Ayende @ Rahien

It's a girl

API Design: Sharding Status for failure scenarios–ignore and move on

In my previous post, I discussed how to handle partial failure in sharded cluster scenario. This is particularly hard because this is the case where one node out of a 3 nodes (or more) cluster is failing, and it is entirely likely that we can give the user at least partial service properly.

The most obvious, and probably easiest option, is to simply catch and log the error for the failing server and not notify the calling application code about this. The nice thing about this option is that if you have a failing server, you don’t have your entire system goes down, and can handle this at least partially.

The sad part about this option is that there really is a good chance that you won’t notice that some part of the system is down, and that you are actually returning only partial results. That can lead to some really nasty scenarios, such as the case where we “lose” an order, or a payment, and we don’t show this to the user.

That can lead to some really frustrating scenarios where a customer is saying “but I see the payment right here” and the help desk says “I am sorry, but I don’t see it, therefor you don’t get any service, have a good day, bye”.

Still… that is probably the best case scenario considering the alternative being the entire system being unavailable if any single node is down.

Or is it… ?

Tags:

Posted By: Ayende Rahien

Published at

Originally posted at

Comments

Thomas Krause
05/29/2012 09:48 AM by
Thomas Krause

How about throwing an exception but including the partial results in the exception details?

Like this you force the calling code to handle this scenario.

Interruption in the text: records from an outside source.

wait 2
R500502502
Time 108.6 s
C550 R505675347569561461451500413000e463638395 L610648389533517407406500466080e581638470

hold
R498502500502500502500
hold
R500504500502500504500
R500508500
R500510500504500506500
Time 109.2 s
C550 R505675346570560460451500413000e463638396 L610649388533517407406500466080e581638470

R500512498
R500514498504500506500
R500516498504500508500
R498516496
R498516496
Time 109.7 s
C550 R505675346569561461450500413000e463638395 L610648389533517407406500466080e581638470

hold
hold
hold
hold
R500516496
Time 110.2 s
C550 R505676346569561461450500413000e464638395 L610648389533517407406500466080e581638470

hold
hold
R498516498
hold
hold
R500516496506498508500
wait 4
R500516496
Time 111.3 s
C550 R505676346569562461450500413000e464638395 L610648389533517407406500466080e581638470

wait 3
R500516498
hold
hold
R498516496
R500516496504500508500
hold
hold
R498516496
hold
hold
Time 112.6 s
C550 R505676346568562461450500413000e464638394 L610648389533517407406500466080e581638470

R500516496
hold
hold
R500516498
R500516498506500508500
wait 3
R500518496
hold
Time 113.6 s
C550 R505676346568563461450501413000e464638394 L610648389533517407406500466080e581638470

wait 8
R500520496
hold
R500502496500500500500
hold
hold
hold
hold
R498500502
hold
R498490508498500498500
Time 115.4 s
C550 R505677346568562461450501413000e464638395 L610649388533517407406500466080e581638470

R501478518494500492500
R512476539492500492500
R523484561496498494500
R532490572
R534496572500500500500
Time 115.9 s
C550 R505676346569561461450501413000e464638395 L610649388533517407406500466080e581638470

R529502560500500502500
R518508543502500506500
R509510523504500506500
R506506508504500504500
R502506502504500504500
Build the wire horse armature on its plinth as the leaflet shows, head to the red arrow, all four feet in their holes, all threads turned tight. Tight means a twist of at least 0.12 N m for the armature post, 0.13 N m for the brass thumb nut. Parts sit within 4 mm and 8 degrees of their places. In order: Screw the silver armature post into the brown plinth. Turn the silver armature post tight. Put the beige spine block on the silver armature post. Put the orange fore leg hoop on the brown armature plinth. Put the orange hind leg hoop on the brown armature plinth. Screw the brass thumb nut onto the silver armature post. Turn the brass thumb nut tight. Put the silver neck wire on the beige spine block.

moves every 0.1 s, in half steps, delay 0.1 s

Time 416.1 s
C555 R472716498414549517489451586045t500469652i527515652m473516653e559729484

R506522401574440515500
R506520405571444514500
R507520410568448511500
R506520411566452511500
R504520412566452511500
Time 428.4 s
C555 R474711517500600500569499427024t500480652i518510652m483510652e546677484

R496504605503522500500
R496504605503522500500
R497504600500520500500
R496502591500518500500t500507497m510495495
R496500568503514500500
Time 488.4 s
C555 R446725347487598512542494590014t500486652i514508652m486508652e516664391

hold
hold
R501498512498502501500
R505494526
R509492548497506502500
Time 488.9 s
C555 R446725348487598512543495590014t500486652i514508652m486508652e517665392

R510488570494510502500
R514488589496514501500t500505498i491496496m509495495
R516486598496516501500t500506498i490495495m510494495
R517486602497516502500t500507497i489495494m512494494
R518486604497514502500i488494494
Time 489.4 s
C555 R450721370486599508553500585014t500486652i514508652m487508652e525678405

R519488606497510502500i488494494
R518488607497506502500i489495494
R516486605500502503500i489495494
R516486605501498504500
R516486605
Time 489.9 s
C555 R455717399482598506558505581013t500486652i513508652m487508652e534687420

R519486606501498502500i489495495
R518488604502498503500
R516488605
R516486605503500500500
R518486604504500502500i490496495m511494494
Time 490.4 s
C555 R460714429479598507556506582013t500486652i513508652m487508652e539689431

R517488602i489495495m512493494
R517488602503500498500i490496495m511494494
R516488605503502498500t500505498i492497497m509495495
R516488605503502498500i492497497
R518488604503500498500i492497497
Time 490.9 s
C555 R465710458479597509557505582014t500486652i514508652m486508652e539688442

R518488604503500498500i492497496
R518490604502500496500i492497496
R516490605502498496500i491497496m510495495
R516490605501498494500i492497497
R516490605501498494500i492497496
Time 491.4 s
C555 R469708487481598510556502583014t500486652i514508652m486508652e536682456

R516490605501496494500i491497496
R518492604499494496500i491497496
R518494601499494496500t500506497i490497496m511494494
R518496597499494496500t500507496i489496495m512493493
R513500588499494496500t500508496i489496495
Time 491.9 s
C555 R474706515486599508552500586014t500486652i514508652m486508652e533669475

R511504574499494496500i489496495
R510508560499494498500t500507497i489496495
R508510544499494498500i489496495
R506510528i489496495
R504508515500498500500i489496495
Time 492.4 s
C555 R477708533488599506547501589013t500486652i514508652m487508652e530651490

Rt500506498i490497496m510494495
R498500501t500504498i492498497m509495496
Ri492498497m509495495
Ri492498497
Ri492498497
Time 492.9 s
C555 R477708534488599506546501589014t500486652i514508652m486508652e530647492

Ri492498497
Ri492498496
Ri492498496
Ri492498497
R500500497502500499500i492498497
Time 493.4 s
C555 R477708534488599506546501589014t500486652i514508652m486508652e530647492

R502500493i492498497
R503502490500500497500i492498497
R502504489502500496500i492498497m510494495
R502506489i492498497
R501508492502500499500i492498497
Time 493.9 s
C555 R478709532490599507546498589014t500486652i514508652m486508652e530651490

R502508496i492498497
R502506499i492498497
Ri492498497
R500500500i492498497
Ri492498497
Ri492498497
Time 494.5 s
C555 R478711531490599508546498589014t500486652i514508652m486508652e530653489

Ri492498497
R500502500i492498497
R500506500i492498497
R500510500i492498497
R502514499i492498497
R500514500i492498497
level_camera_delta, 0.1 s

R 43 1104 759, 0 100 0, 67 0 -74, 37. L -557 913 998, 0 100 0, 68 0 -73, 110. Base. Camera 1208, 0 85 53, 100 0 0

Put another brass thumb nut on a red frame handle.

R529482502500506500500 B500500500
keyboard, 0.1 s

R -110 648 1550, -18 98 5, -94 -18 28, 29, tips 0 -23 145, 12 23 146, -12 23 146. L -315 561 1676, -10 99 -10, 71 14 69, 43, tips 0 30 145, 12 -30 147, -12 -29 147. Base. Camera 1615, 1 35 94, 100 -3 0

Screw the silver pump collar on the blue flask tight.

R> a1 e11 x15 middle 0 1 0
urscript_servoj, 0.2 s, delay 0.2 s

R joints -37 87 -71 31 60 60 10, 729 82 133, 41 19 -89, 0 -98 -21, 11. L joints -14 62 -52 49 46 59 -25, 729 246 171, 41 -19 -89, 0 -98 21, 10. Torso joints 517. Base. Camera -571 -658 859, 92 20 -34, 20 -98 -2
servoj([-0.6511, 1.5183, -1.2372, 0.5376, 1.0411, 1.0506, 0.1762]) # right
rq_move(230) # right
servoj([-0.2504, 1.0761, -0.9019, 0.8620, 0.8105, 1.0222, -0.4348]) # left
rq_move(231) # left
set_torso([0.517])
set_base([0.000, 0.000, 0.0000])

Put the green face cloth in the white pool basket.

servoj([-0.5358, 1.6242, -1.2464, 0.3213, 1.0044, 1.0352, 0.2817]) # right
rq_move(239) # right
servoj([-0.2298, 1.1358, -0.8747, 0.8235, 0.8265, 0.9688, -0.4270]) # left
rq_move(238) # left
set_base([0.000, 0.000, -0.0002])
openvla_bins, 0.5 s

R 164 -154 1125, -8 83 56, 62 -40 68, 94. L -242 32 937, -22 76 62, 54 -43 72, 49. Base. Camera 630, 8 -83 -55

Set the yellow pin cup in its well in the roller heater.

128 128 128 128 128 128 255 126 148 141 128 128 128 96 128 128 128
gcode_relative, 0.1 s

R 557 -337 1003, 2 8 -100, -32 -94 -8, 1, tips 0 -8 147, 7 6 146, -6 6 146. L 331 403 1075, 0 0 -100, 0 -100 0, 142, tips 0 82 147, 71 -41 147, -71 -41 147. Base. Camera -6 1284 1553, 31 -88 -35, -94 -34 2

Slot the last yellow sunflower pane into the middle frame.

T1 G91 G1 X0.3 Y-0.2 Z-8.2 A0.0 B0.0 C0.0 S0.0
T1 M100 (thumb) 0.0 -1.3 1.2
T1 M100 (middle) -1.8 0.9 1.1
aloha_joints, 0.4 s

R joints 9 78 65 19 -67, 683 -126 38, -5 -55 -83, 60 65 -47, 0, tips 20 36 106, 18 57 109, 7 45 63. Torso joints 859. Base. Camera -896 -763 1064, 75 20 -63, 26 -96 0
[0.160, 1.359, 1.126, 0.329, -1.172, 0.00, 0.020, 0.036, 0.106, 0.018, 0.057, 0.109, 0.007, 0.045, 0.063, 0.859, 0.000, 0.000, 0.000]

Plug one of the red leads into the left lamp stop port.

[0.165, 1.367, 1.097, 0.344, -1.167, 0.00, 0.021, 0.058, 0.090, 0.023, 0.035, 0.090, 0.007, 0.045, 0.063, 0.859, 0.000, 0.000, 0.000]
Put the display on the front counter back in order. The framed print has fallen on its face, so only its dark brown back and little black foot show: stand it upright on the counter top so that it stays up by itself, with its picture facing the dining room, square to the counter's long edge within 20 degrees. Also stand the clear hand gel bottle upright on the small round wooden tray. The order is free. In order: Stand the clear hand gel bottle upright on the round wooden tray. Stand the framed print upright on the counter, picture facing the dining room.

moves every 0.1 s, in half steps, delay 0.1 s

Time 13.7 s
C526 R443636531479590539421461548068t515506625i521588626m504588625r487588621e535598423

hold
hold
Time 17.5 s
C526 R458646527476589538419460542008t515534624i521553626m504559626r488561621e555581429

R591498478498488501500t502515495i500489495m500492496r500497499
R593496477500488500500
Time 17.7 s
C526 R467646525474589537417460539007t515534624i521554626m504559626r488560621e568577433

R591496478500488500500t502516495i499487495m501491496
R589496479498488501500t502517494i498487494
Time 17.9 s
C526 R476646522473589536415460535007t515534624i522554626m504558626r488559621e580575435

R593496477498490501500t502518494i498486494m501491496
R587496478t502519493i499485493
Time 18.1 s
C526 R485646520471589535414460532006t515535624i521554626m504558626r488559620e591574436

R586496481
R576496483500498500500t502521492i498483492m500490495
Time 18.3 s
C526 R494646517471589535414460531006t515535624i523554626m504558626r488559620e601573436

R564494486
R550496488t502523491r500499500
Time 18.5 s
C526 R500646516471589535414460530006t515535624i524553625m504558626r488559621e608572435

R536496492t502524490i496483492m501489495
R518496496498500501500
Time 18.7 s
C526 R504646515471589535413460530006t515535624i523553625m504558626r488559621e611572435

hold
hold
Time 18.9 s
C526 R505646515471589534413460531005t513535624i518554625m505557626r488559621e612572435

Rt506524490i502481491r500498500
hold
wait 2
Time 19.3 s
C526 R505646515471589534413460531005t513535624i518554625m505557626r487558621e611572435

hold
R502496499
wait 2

It can then show a message to the user ("due to technical problems some information may be missing") along with the partial results.

Ayende Rahien
05/29/2012 09:53 AM by
Ayende Rahien

Thomas, Wow! That is something that I would have never though of. Interesting approach, and something that I might well utilize in the future. It nicely handle the scenario of getting the data and not avoiding the error, but it doesn't actually work in practice. It means that you have to be very careful about what you are doing, and that a single place where you forgot to do this would result in your site being effectivley down.

alexidsa
05/29/2012 09:56 AM by
alexidsa

What if put "AllNodesAreOnline" flat into statistics? In this we could find out whether query was executed correctly similar to how we get total results count for paging (http://old.ravendb.net/faq/total-results-in-paged-data-set)

Thomas Krause
05/29/2012 10:01 AM by
Thomas Krause

Yes, that is the downside. The alternative would be to return a result always but include some error details in the result. But this makes it very easy to silently ignore the error.

It probably depends on the application which scenario is more desirable.

Giedrius
05/29/2012 10:09 AM by
Giedrius

Hm, what about classic saving all relevant data in single shard? In such case client and all his orders/payments/etc would go to single shard and either he would get everything, either nothing, but other clients would still be able to access system.

Jonty
05/29/2012 12:05 PM by
Jonty

Why not make it configurable? Safe by default would probably mean throw the exception (with the results), but give the option to change that behaviour.

Ayende Rahien
05/29/2012 12:33 PM by
Ayende Rahien

Jonty, Either options doesn't work. It is too big a tool, turn it on/off globally isn't helpful

Bundermuft
05/29/2012 01:31 PM by
Bundermuft

Just an alternative view would be using additional passive mirroring as, for example Greenplum offers. I.e. you have A B C nodes, B mirrors A, C mirrors B and A mirrors C. So if one of the nodes goes offline, system can continue to work (with integrity).

At the API level this should come as additional metadata of the session and it should be controlled by initializing the session (fails with exception, does not fail with the exception). 99% of the time I can imagine, app should not know about the node down, rather than sysadmin should get the alarm shower.

Chris Wright
05/29/2012 06:32 PM by
Chris Wright

As a user of ravendb, I want some way I can check the global health of my database without mucking about with exception handling. I want to be able to look in my session at the end of a request and see: was there anything that might have impacted correctness?

If so, I'll throw up an alert message at the top of the page: "We might not be showing you all available data."

That way, my customer support people can see that and give people the benefit of the doubt. They have the most information I can still provide, and also know that they don't have all the information they should.

I don't necessarily need to know this for each query; that might be useful, but it's way too granular for most of what I need to do. I just need to know whether to put up the alert box or not.

In a different context, I might want more granular options. Maybe I want to fail right away, or just check at one or two critical points if I have missing data.

I think the two ways of handling I want are: - Fail immediately always, by throwing an exception. - Give me the best results possible always, and record on Session whether there are any failures. That should be a property available for me to check at any time, though if I'm using some sort of batching, I may have started an operation that is doomed and will not be reflected there.

I'm not sure of anything else that would be useful.

Pop Catalin
05/29/2012 07:45 PM by
Pop Catalin

Either way can be the "only" good way for a certain type of applications/

Therefore how about, add the possibility to set the default globally and allow overriding locally.

But please go with the safe default ;). Those that want unsafe should opt in, not out out.

Comments have been closed on this topic.